We note from the reported results in
Table 4 that the Resnet50 architecture outperforms the other CNN models and achieves the highest accuracy of 98.7%. Resnet18 and mobilenetv2_110d architectures perform with a high accuracy of 98.3%, which is not far off the highest performance. Deit_tiny_patch16_224_fe and vit_tiny_patch16_224 architectures achieve the lowest accuracies of 95% and 97.1%, respectively.

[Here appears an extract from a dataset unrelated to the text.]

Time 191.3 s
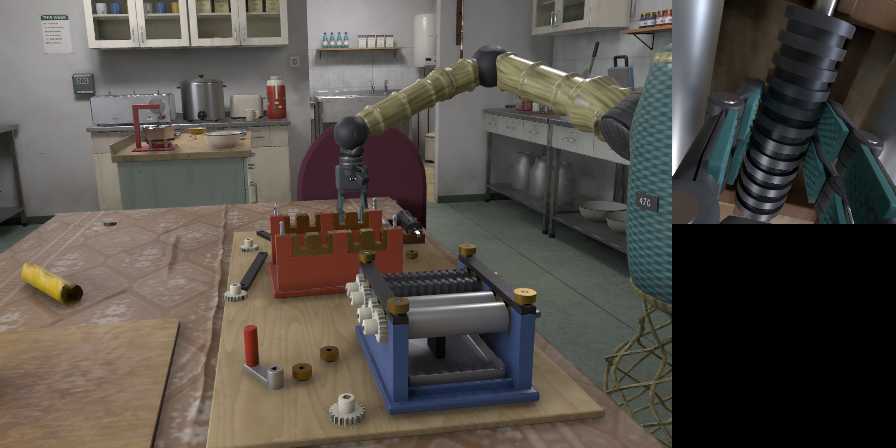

In the second experiment, we applied the fusion between the fingerprint and the heartprint signal at the data level. We combined the two modalities by inserting the heartprint image as a new channel in the fingerprint image. We trained different pre-trained models on the combined fingerprint-heartprint to extract significant features from the combined images.
As shown in
Table 4, combining fingerprints with heartprint data provides better performance in detecting fake fingerprints than single modality biometric traits. The different deep models, namely, Deit_tiny, Resnet18, Resnet18d, Resnet50, MobileNetv2_100, and MobileNetv2_110d, vit_tiny_patch16_224, perform with accuracies of 98.8%, 99%, 97.6%, 98.3%, 98.3%, 98.6%, and 98.1%, respectively. We can clearly see that the multimodal biometric system outperforms a biometric system with a single biometric indicator (i.e., without using a fusion). This performance is achieved thanks to converting the heartprint to a 2D image and the benefit of the 2D convolution’s power in the deep learning models. The Resnet50 deep model achieves the highest performance (an accuracy of 99%), surpassing the other models.
- A.
Sensitivity Analysis of the Number of Training Subjects
Generally, it is common knowledge that a small training dataset produces weak approximation [
37]. To assess the impact of the training set size on the system performance, we trained and evaluated the different models on a dataset with different sizes (between 20% and 80%) and reported the achieved performance of each model in
Table 5.
The reported results in
Table 5 reveal that increasing the size of the training dataset in the learning process improves the classification performance during the testing phase. We can observe this behavior from the models’ performances. Deit-tiny performs well when trained on a dataset with a size more than 50%. With a small size of training samples (20%), the Resnet18 and Resnet50 models achieve good accuracies and maintain their performances for all the training sample sizes. As shown in
Table 5, Resnet18 reaches an accuracy of 99.3% and outperforms all the other deep learning models when trained on 80% of the dataset. It is well known that training a deep learning model involves large amounts of labeled training samples. Training a model with insufficient amounts of labeled data degrades the testing accuracy. Despite training with small amounts of training samples, the deep models perform well with good accuracies (95.05%, 96.5%, 97%, and 90.5%) for Deit_tiny, Resnet18, Resnet50, and Mobilenetv2_100, respectively, when trained using only 20% of the dataset.
- B.
Sensitivity of the heartprint feature
During this experiment, we assess the effect of the number of heartbeats used in the STFT heartprint image on the model performance accuracy. We repeated the experiment with STFT heartprint images built using a different number of heartbeats (heartprint of length ranged between 5 heartbeats and 20 heartbeats), the model performance is reported in
Table 6.
Table 6 shows that increasing the number of heartbeats in the STFT transformation of the heartprint to an image does not significantly affect the accuracy. The highest accuracy (98.7%) is obtained when adopting five heartbeats of the heartprint signal to construct the STFT image.